Der Lesben- und Schwulenverband fordert deswegen einen einfachen Antrag beim Standesamt. „So ein Antragsverfahren ist nicht bahnbrechend neu, das gibt es in Ländern wie Dänemark, Malta oder Argentinien, ohne, dass man da von viel Missbrauch gehört hätte und die Leute einfach hinrennen in einer Sufflaune und ihren Geschlechtseintrag ändern“, sagt Pressesprecher Markus Ulrich. Im internationalen Vergleich hat die Attestpflicht Deutschland um Jahre zurückgeworfen. Aber: „Es gibt wenig Länder, die mehr als zwei Geschlechter anerkennen. Da ist Deutschland einer der Spitzenreiter – und Vorreiter in Europa“, sagt der Pressesprecher.

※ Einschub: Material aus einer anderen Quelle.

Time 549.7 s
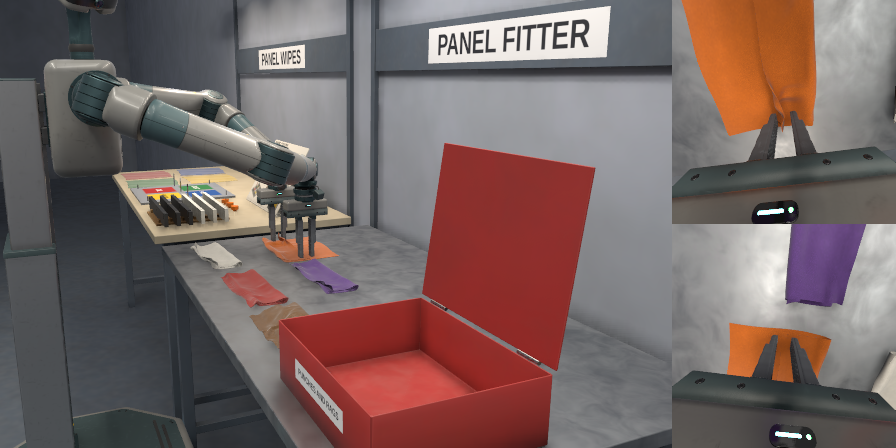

Jeanne Riedel fühlt sich überwiegend als Frau.

Foto: privat

„Es passiert gerade etwas Gutes“, sagt Moritz Prasse von der Kampagne „Dritte Option“, die sich seit 2013 für den dritten Geschlechtseintrag eingesetzt hat. „Über den Eintrag können intersexuelle Menschen Recht für sich selbst einfordern. In der Gesellschaft gibt es eine zunehmende Offenheit dafür, dass wir mehr sind.“

Diese Aufmerksamkeit wird aber auch zu Diskriminierung führen, ist Jeanne sich sicher: „Bisher ist das im Stillen verlaufen und oft von Personen, die medizinisches Wissen haben. Mein Hausarzt hat mal zu mir gesagt: ‚Für mich bist du nur ein missgebildeter Mann.‘“ Sie schluckt. „Und mir wurde immer eingetrichtert, dass ich nicht darüber reden und keine Fragen stellen darf.“ Deswegen spricht sie jetzt umso mehr, um Vorurteile abzubauen und zu sensibilisieren. Sie engagiert sich ehrenamtlich bei der Deutschen Gesellschaft für Transidentität und Intersexualität e.V. und hält viele Vorträge. „Jetzt gerät nämlich die Vorstellung in Wanken, dass es nur Mann und Frau gibt. Dadurch muss sich die Gesellschaft neu ordnen.“ Das sei eine Chance. Auch für den Feminismus. „Frauen bekommen zum Beispiel weniger Gehalt als Männer. Wenn es jetzt noch eine dritte Option dazwischen gibt, müssen wir automatisch auch die ganzen gesellschaftlichen Dinge hinterfragen, wie auch Rentenbeiträge und Frauenquoten.“

Das hätte von Anfang an geregelt werden können, sagt Moritz Prasse: „Das Gesetz beinhaltet keine Folgeregelungen. Es ist auch nicht geklärt, was das zum Beispiel für geschlechtergetrennte Sportmannschaften, Umkleidekabinen und Toiletten heißt. Wird es jetzt Unisex-Toiletten gebe? Oder müssen die alle noch dritte Toiletten anbauen?“ Der Pressesprecher von „Dritte Option“ befürchtet, dass sich aus der rechtlichen Unsicherheit eine Wut gegenüber den Menschen entwickelt, „die für das Chaos nichts können“. So wie Jeanne.